US 11,772,681 B2
Method and apparatus for processing autonomous driving simulation data, and electronic device
Shengjian Guo, Beijing (CN); Zhisheng Hu, Beijing (CN); Zhenyu Zhong, Beijing (CN); and Kang Li, Beijing (CN)
Assigned to BAIDU.COM TIMES TECHNOLOGY (BEIJING) CO., LTD., Beijing (CN)
Filed by BAIDU.COM TIMES TECHNOLOGY (BEIJING) CO., LTD., Beijing (CN)
Filed on Aug. 31, 2021, as Appl. No. 17/463,501.
Prior Publication US 2022/0126860 A1, Apr. 28, 2022
Int. Cl. G07C 5/04 (2006.01); B60W 60/00 (2020.01); B60W 50/00 (2006.01); H04L 65/61 (2022.01)

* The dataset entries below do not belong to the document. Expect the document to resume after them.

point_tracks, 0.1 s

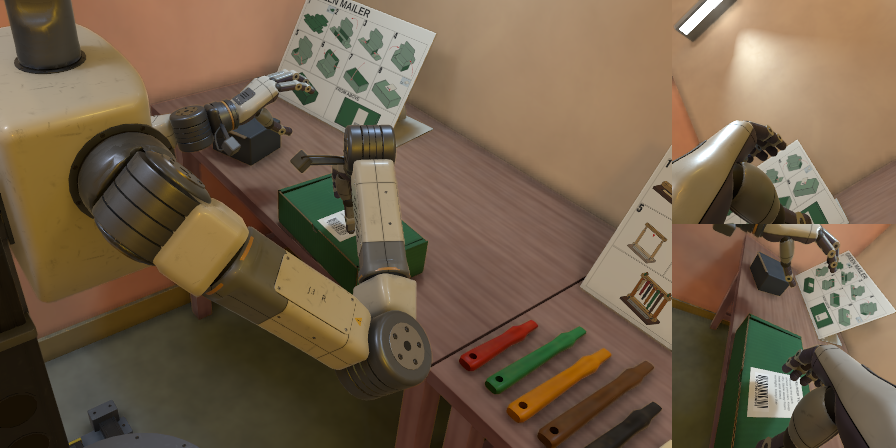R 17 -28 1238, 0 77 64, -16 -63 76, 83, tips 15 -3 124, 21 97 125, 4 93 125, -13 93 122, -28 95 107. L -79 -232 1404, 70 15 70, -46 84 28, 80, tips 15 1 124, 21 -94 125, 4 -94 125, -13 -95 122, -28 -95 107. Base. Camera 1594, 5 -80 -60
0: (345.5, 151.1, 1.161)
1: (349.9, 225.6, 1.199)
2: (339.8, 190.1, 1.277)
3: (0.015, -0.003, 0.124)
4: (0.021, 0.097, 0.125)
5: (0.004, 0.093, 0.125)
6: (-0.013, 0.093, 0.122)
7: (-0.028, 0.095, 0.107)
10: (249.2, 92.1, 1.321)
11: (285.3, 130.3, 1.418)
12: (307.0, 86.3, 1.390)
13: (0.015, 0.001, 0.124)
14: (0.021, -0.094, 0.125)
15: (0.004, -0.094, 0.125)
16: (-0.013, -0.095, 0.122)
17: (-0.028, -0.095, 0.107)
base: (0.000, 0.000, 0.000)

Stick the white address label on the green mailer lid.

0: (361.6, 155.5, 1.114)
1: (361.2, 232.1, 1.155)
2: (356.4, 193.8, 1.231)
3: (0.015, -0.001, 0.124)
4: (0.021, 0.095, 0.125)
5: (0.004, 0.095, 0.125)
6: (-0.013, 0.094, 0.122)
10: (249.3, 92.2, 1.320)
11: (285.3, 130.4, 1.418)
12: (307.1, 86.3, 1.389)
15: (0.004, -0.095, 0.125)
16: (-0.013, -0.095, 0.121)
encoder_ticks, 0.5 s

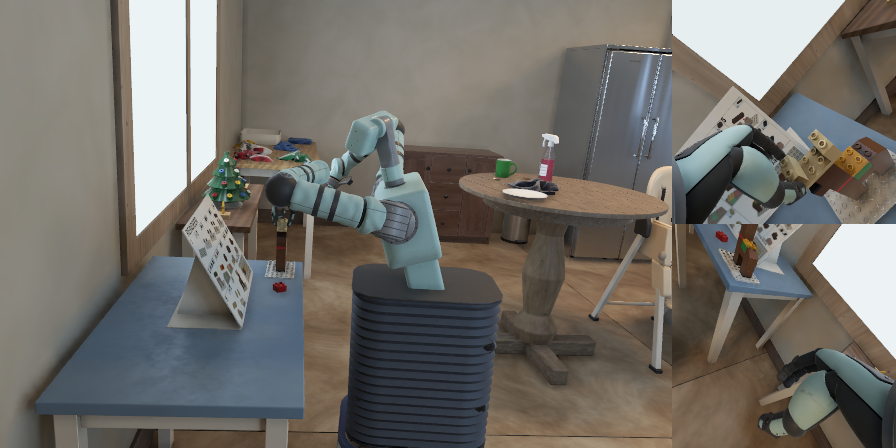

CPC B60W 60/001 (2020.02) [B60W 50/0098 (2013.01); G07C 5/04 (2013.01); H04L 65/61 (2022.05); B60W 2050/0022 (2013.01); B60W 2556/35 (2020.02); B60W 2556/45 (2020.02)] 16 Claims
OG exemplary drawing
 
1. A method for processing autonomous driving simulation data, comprising:
determining a type of a message transmitted between a simulation system and an auto driving system (ADS);
determining a data acquisition mode based on the type of the message;
obtaining a data stream transmitted between the simulation system and the ADS based on the data acquisition mode; and
determining performance of the ADS based on the data stream,
wherein each data stream comprises a data sequence and a timestamp of each piece of data, and determining the performance of the ADS based on the data stream comprises:
determining environmental data and autonomous driving data at each timestamp by combining data sequences of a plurality of data streams based on the timestamp of each piece of data in each data stream;
obtaining reference driving data at each timestamp based on the environmental data at each timestamp;
comparing each kind of driving data in the autonomous driving data with the kind of driving data in the reference driving data at a timestamp same as the autonomous driving data to determine a matching degree of each kind of driving data at the timestamp;
performing weighted fusion on the matching degree of each kind of driving data at the timestamp based on a predetermined weight of each kind of driving data to obtain the matching degree between the autonomous driving data and the reference driving data at the timestamp; and
determining the performance of the ADS based on the matching degree between the autonomous driving data and the reference driving data at each timestamp.